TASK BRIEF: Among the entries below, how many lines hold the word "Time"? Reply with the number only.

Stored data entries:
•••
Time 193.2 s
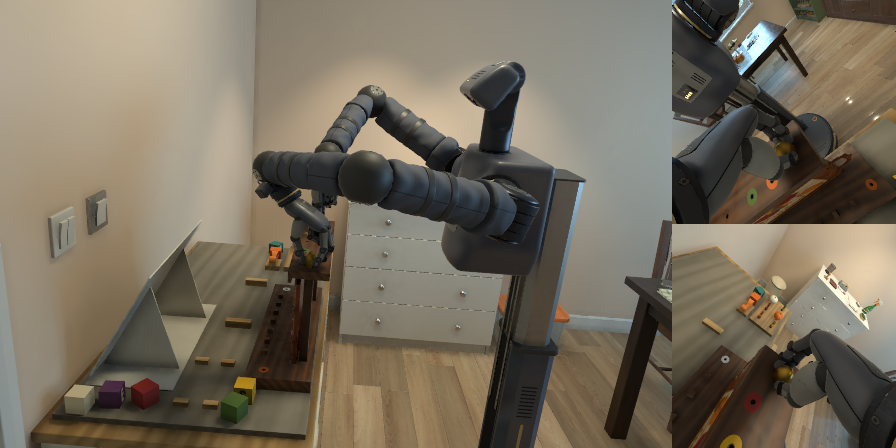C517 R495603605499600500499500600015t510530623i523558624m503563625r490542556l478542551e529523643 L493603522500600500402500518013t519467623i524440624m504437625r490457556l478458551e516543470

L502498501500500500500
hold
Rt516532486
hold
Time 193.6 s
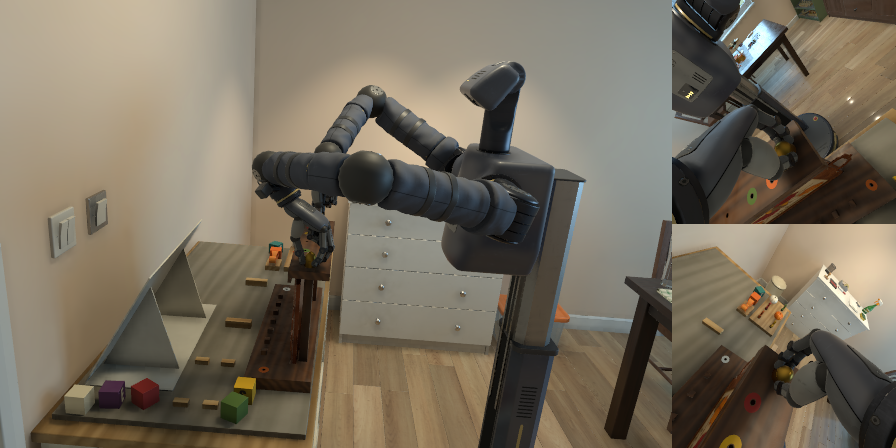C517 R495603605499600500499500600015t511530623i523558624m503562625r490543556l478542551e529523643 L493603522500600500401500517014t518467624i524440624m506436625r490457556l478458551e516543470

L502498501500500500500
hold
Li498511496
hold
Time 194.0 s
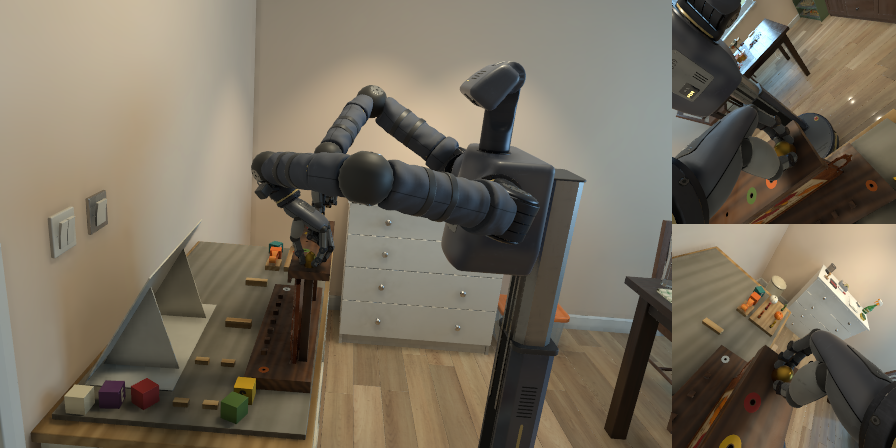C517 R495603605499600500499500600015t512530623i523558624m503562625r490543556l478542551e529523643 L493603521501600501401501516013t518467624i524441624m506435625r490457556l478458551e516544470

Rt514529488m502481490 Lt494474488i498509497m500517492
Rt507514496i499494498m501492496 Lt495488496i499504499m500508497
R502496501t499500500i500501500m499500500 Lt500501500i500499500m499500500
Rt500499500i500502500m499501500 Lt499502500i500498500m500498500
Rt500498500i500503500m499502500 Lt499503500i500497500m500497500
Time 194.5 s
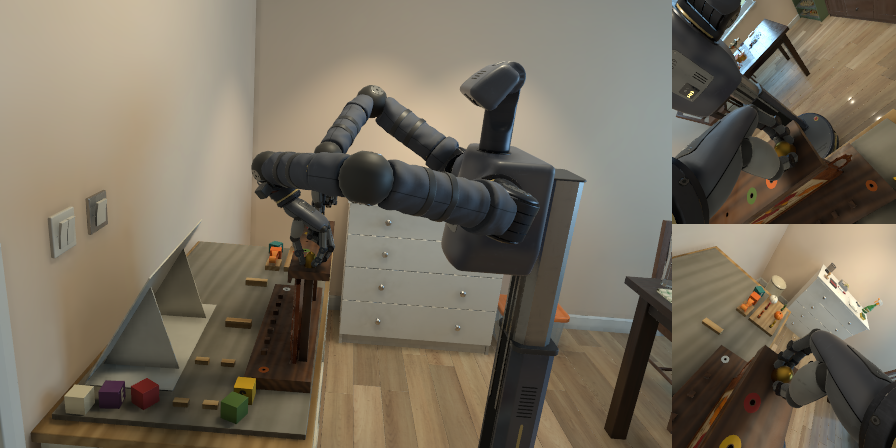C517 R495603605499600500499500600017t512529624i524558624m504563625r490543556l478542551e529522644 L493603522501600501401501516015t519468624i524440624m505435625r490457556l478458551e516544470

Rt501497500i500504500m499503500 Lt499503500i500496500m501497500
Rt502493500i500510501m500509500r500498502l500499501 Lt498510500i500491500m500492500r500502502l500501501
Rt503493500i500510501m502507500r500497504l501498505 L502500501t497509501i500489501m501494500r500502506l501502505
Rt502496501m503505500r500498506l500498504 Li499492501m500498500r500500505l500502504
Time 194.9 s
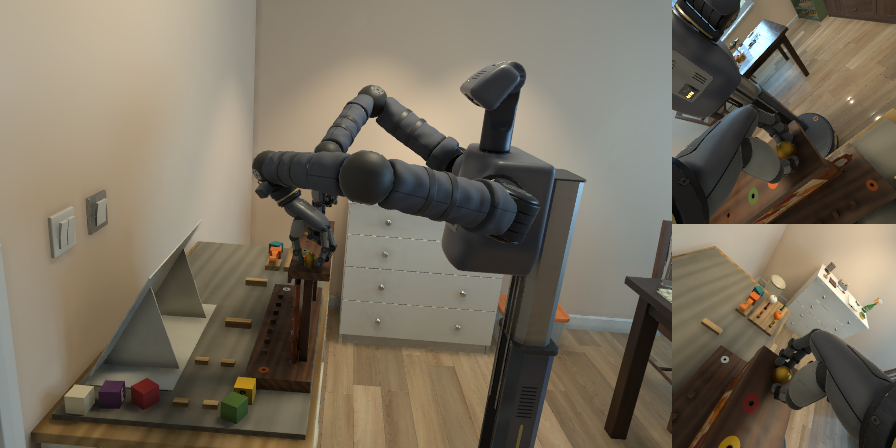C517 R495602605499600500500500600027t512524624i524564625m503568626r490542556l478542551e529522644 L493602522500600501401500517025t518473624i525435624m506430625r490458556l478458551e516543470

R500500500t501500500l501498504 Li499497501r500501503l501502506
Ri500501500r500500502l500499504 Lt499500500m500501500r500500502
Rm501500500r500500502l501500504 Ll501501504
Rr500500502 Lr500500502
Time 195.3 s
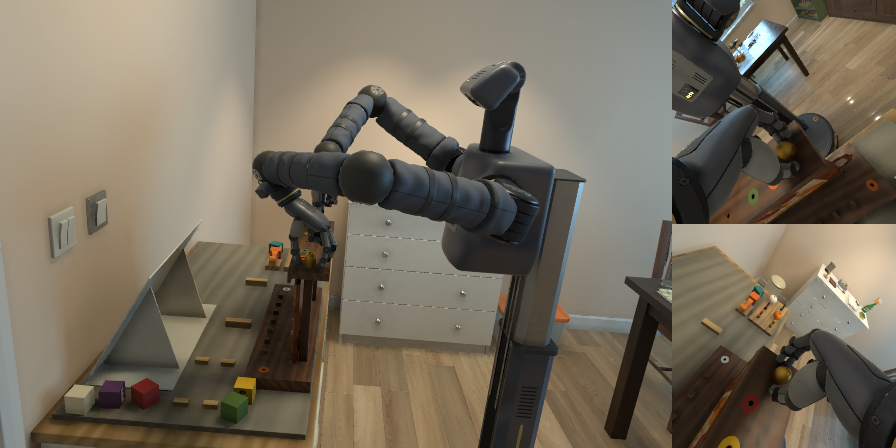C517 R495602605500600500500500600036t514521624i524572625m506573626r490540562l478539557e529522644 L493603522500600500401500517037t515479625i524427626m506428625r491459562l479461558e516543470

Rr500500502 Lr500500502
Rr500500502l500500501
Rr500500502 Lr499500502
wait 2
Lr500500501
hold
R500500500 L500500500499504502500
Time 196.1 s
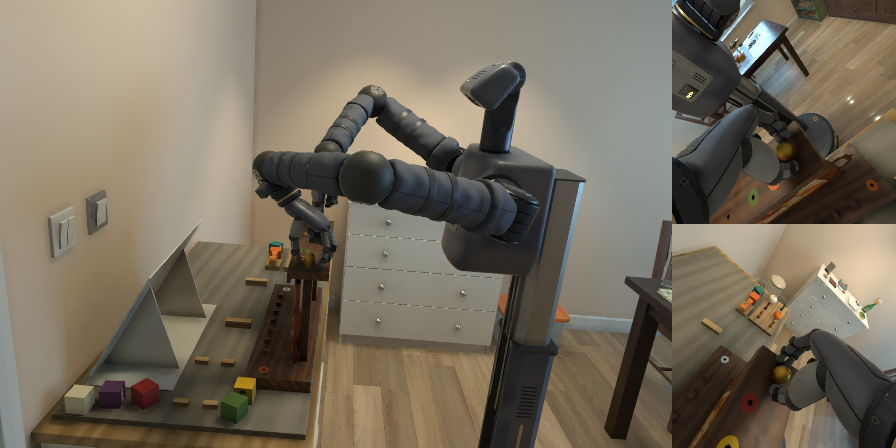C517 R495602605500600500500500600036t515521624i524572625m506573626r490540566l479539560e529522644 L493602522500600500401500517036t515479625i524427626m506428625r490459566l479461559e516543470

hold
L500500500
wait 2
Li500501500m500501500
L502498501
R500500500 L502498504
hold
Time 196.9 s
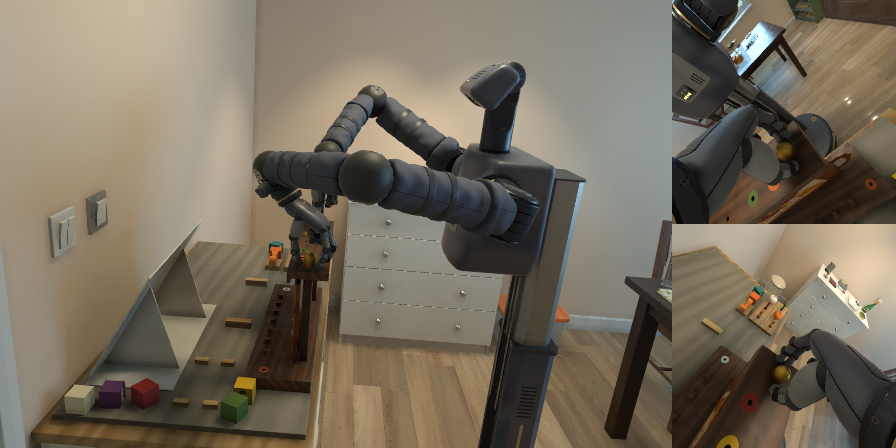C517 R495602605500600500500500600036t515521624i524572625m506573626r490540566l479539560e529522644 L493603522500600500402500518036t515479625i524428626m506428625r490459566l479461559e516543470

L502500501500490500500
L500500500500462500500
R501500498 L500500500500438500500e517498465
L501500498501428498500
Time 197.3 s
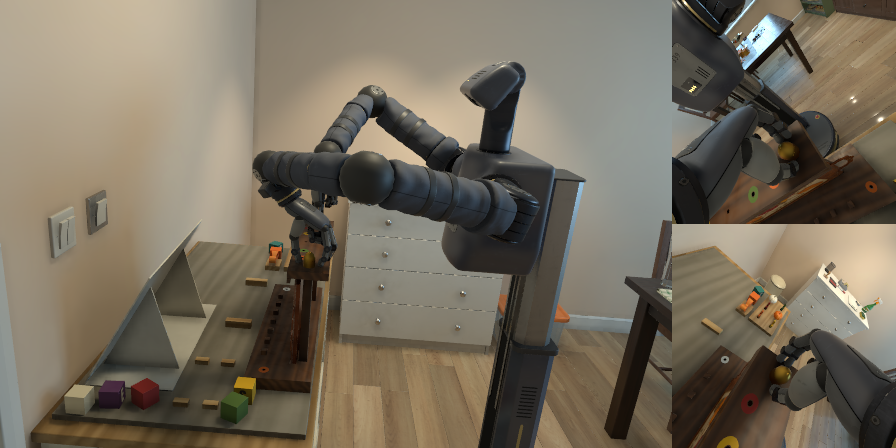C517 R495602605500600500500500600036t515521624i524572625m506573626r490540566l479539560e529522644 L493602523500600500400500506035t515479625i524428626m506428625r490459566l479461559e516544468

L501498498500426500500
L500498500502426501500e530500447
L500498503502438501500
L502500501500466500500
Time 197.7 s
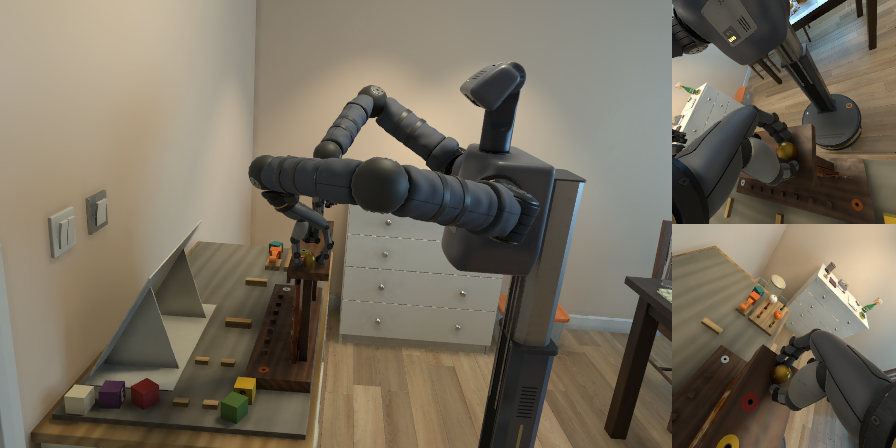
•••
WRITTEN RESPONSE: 10